許されたとしても男は一生、彼女の奴隷と化すだろうし、許されなければ一ヶ月後に控えた結婚式のキャンセル費用は全て男が支払う事になるだろう。破局の場合それで済めばいいが、物理的に去勢される可能性もないわけではないだろう。彼女の鍛えられた拳と脚があれば服の上からでも簡単なはず。女がどういう判断を下したのかラビも気にならないわけではないが、知る術はない。どのみち男の人生は詰んだも同然。浮気なんかするからだと同情心も湧かないが、代わりに好奇心が湧いた。
美味しそうにケーキを頬張るアーデルを見て緊張しながらもラビが口を開いた。
「ぼ、僕が浮気をしたらアーデルはどうしますか?」
突然の問いかけにキョトンとするアーデルが何度も瞬きを繰り返す。突然どうしたと顔に書くもラビの顔に聞きたいと書いてあるのを見てクスッと笑って答えた。
「どうもしません」
その返事に今度はラビがキョトンとする。
「浮気は許される事ではありませんが、私達は政略結婚ですし別れるに別れられません」
「あ……」
政略結婚が故に、と言うアーデルに良い言葉を期待していたラビがショックを受ける。勝手に期待して勝手に傷ついている自分が悪いとわかっているのだが、別れないのは自分達を縛る理由があるからだと言われると辛かった。
今にもテーブルに突っ伏してしまいそうなラビを見てアーデルが皿の上にフォークを置いた。
「と言います」
「え?」
顔を上げたラビの目に映るのは少し曇った笑顔を浮かべるアーデル。
「実際は……泣いてしまうと思います。あなたが他の女性にほんの一瞬でも心を寄せた事に。だけど、あなたと過ごす日々が好きだから一回は許すのだと思います。あなたの土下座を見て……許す。惚れた弱味だと思います」
照れ笑いにも似た苦笑での回答にラビは胸が締め付けられる。ハッキリ言葉にしてくれるアーデルに感動し、思わずテーブルに手をついて勢いよく立ち上がった。
「絶対に浮気なんてしませんッ! 僕は何が起ころうとあなたを裏切ったりしないと誓います! 僕が触れたいのはアーデルだけですし、愛しているのもアーデルだけなんです! 他の女性を魅力的だと思った事は一度もなくて、やっぱりアーデルが一番だって女性を見る度に何度も何度も思──……って……」
驚いたような顔に変わった後、真っ赤に染まるアーデルに首を傾げるが、自分が言った言葉を思い出してラビの顔も赤く染まる。
「ご、ごめんなさい! すみません! 勢い余って言ってしまいました! あ、ああああ愛してるなんてまだ早かったのにごめんなさい!」
「そ、そんな事は、ありません! ふ、夫婦ですし、わ、私もそれぐらいの想いがありますから謝らないでください! と、とても嬉しいです!」
かぶりを振って俯くアーデルの髪が流れ、耳まで真っ赤な事に気付くとラビはたまらず手を伸ばして抱きしめた。
「ラ、ラビ皇子」
アーデルの身体が強張る。緊張しているのだろう。ラビも緊張している。それでも抱きしめずにはいられなかった。想いを伝えるのに言葉だけでは足りない。最近ずっとそうだった。アーデルに触れたいと思っては拳を握る事の繰り返し。何もないのに抱きしめるのは変だと自制してきた。でも今ならと抱きしめるも現状に心臓がおかしくなりそうだった。

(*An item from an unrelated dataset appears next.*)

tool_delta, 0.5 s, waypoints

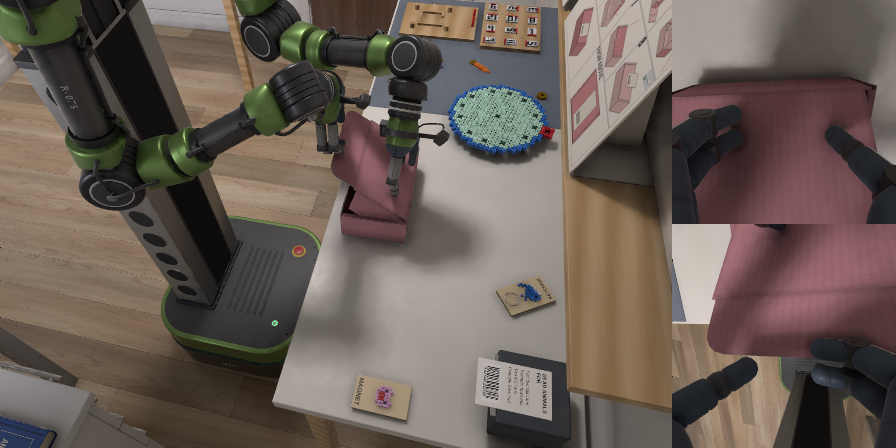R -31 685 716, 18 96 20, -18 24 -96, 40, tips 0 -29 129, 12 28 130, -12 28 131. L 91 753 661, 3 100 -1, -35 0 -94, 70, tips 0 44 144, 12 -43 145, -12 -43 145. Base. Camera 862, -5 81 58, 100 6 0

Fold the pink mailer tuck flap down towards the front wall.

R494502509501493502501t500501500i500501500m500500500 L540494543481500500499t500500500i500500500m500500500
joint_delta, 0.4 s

「あ、愛しています、アーデル。あなたに会ったあの日から今日までずっと、僕はあなたの事で頭がいっぱいなんです。きっと、これからもそうだと思います。あなたと結婚できて良かったと、あなたが妻で良かったと思わない日はない。僕のような人間をちゃんと見てくれる優しいあなたを僕は愛しています」
ちゃんと伝えようと言葉にした最後、ラビは「あ……」と声を漏らした。何に気付いたのかに気付いたアーデルは赤い顔のまま相手のフォークを掴んで差し出す。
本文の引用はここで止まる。